Count Varlok had become the hunted. His supernaturally powerful muscles were pounding rhythmically as he sprinted away from the rural English village, stolen blood surging through his limbs at the command of his will. As he leapt easily over a crumbled stone wall he was outlined for a second against the dark night sky by the light of the moon. A single gunshot cut through the night.
   The Count’s left shoulder stung with sudden pain, and the momentum of the bullet turned his elegant landing into a tumbling fall. He rolled across the cold, dewy grass, glimmering in the moonlight, and then began to run again, keeping low as he cursed this human interference. Then his whole four-hundred-year-old body was aflame with agony.

    Silver.
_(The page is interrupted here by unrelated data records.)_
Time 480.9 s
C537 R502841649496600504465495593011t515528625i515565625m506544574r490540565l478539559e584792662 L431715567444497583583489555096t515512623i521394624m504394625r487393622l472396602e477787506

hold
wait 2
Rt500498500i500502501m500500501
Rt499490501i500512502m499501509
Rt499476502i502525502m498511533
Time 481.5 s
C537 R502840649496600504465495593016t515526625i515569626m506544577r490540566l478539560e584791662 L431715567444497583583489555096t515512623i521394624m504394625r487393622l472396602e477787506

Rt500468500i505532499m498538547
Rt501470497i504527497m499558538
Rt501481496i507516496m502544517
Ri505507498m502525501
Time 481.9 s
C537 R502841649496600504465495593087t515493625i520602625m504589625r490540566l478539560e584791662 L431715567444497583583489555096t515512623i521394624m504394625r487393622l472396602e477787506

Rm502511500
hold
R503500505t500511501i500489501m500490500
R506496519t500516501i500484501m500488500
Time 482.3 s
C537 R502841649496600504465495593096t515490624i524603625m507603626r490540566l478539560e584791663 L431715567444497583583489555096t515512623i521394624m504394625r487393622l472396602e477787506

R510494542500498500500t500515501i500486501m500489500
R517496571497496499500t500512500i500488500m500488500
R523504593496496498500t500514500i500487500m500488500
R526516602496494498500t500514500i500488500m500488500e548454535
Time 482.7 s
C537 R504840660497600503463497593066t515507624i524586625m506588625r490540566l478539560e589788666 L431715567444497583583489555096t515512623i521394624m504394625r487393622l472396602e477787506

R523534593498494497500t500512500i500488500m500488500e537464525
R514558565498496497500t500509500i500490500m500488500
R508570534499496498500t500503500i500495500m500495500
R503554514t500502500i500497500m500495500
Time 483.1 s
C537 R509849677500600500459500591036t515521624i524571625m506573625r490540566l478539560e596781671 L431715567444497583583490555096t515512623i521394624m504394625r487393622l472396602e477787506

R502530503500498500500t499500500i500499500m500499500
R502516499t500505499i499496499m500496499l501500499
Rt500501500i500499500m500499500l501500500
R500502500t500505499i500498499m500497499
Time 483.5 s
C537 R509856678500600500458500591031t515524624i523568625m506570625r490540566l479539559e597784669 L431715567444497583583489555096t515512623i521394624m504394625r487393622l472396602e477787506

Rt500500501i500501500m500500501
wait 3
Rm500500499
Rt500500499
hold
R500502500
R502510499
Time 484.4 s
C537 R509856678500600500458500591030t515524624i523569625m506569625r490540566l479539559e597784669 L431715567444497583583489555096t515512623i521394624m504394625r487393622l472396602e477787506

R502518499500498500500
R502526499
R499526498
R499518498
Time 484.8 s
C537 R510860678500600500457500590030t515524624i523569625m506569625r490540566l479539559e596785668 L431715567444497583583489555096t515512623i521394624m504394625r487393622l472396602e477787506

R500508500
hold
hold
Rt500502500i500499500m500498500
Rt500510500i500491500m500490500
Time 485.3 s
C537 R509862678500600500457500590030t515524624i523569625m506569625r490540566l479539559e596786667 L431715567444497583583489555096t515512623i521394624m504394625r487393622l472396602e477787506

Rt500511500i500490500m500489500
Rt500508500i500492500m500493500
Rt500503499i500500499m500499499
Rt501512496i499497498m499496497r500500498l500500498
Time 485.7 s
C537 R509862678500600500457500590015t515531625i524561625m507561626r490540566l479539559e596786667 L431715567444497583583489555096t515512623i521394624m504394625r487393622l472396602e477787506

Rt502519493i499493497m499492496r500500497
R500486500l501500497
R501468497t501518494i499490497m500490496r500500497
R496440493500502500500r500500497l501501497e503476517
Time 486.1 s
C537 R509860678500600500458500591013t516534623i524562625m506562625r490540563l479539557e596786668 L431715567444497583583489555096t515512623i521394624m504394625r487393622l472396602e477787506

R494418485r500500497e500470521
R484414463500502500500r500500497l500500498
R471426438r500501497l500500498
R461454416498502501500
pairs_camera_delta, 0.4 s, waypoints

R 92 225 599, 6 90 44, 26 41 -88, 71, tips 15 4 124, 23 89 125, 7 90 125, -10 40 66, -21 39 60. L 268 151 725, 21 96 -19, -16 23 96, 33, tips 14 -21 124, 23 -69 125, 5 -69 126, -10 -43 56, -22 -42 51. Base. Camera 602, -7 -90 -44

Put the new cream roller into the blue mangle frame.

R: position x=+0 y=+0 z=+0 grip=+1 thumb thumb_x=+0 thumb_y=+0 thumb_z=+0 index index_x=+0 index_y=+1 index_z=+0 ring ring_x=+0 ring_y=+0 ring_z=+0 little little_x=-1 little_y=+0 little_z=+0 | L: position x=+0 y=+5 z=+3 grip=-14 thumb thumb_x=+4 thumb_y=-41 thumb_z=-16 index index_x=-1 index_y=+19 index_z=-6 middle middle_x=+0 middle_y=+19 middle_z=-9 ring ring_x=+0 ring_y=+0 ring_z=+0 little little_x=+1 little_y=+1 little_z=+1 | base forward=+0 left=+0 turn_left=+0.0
He knew it only hurt him because that was what people believed it would do, but if he began to question the effect of the metal upon him then he would have to question what he himself had become all those centuries ago, and everything he had learned about the nature of the world since then.

    For he was a vampire, and he and his kind were the result of all human belief in vampires since the beginning of time. Belief had created them, and as beliefs had changed, so had they. It was the way of the world. He understood this. And so did whoever was hunting him; whoever had stopped him from carrying out the business of the Council.

    So he had to keep on running, snarling and clenching his sharp teeth against the pain, if he ever wanted to see his home, his world, again. It had to be here, beneath the moonlit steeple of the ancient church, in a place where human thoughts would be focused on death. Because old beliefs ran deep, and human belief had created more than just vampires.

    He jumped over the mossy wall of the graveyard, expecting to hear another shot before a bullet drove itself into the back of his skull, but when he landed safely on the other side he sprinted on, keeping low and desperately searching the darkness as he clutched the searing wound in his shoulder. He raced between the rows of gravestones as his vision became a blur of lichen-encrusted stone, long-forgotten names and tangled weeds.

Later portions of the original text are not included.